On they traveled, the neutrino based-being and the formally very dead Hitchens. Heaven is very pleasant; neither too warm nor too cold, unless you personally change the intra-climate control system field around you to suit your sense of adventure; and of course, the Field is generated by a General Atmospheric Interchange Apparatus, GAIA, for short.
They saw Buddha playing Extreme Battle Chess with Gandhi, where captured and killed Pawns gets reincarnated into Dragons, Rakshasa, Hanuman, and other mythical beings from Indian cultural lores. There's something oddly disturbing about seeing them playing that rather violent chess game, until Hitchens realised that the 'deaths' are necessary for the pieces to attain the highest state of Nirvana.
However, everywhere they go, Hitchens saw some interesting, massive, Toroidal structures floating just above the horizon - and Heaven being an Infinite Open Space, it's a bit hard to focus his eyes on them - imagine being able to see into infinity and see infinitely many infinite toroids floating over the infinite horizon. When he asked Gabriel about them, Gabe just shrugged, and smiled maddeningly, and dragged Hitchens to another part of Heaven.
They stopped for a while to watch Farrokh Bulsara (Freddie Mercury) jamming away with Pyoir Ilyich Tchaikovsky, while Beethoven added extra harmonies with a DJ's mixers, with Tupac Shakur provided the vocals. The results just resonates with the peculiar aether of Heaven, producing interesting visual effects that are then re-arranged by Vincent van Gogh (with both his ears intact).
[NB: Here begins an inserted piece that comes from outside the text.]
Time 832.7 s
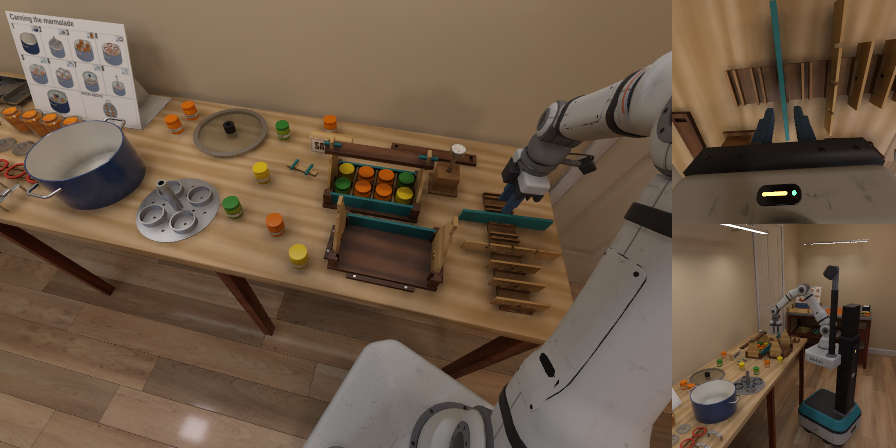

Further on, they witnessed a boat race between Noah, Utnapishtim and Quetzalcoatl, with Moses mediating, when suddenly a bunch of Vikings appeared and demanded to join, with promise of endless supply of Mead. After the race they all (Vikings and prophets, too) went to see an archery contest between Temujin, Wilhelm Tell, and Philoctetes.
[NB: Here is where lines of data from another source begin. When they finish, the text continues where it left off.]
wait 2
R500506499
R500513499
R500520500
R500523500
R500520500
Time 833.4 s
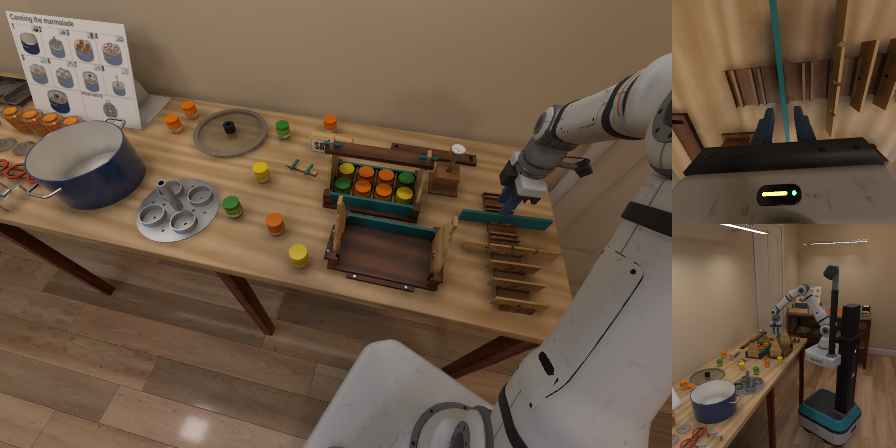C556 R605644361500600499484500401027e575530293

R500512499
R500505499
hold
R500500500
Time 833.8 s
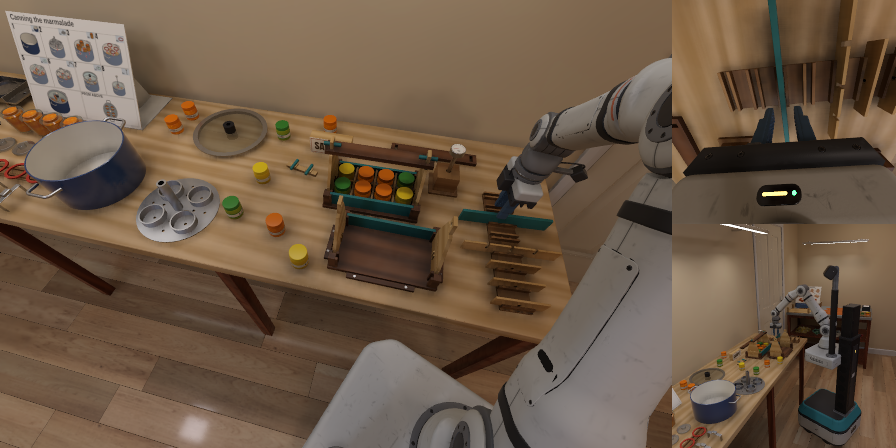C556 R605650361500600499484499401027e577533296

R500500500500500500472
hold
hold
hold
And they talked, Gabriel and Hitchens, about many a thing, for many hours, yet when questioned about the floating toroids yonder, the former remained silent. After seeing many wonders around Heaven, they came back to where they first started, at the Pearly Gates.
"So, Chris, where do you think you want to start your stay? You can uproot and move as many times as you wish - Jules Verne gives really nice personal tours of the more remote spots, too, when he's not too busy writing. He even considered cloning himself so he can do both things at once!"
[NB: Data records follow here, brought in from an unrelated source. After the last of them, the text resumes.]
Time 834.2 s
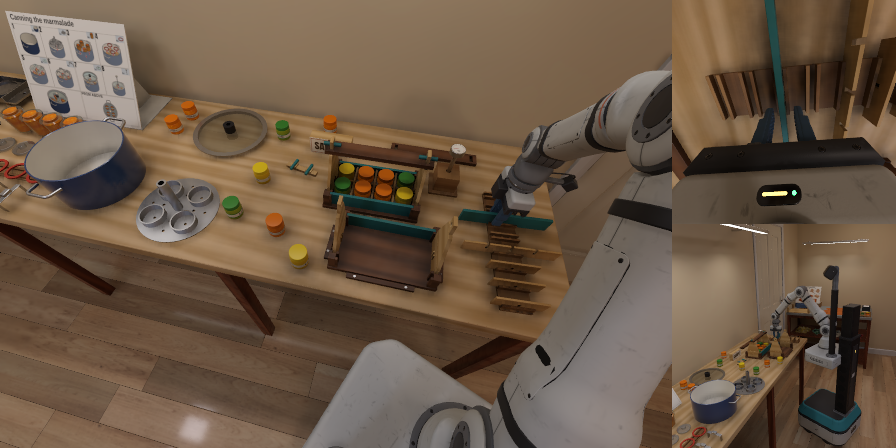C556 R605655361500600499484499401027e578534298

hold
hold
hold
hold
"I still want to know what are those toroids are for! You keep avoiding and changing topics, now I'm not so sure if I want to stay" Hitchens sulked.
"Yea, God did warn me that you agnostic and athiest .." Gabriel started but was quickly interrupted by a very vocal Hitchens:
"Okay, okay! Geez, anti-theist if you will, dear Chris, God warned me about you triple A's type always being a pain in the woo-hoo, but for some reason God really has a capital time listening to your arguments, I swear he dotes on you pain-in-the-ass people!"
"So, spill, what's in the toroids, before I really become a real pain in your angelic arse, where incidentally I do believe the sun does shine" Hitchens just couldn't resist poking a barb.
"The toroids, my good man, are a bunch separate closed universes".
"What are they for, then?"
"Can't you guess, man?"
"No ... tell me."
"They're for the Fundamentalists. They think they're the only one in Heaven; and in a way it's true - they're in their own Heavens in their own separate Universes"
"So why am I here?"
"Oh, God thought he'd piss you off a little .... like he did Nietszche some years back ... speaking of which, I think you'd get along with him just fine"
This story is purely fictional with characters borrowed from real and fictional universe(s).
Rest in Peace, Chris Hitchens. I hope you're not too pissed off in Heaven.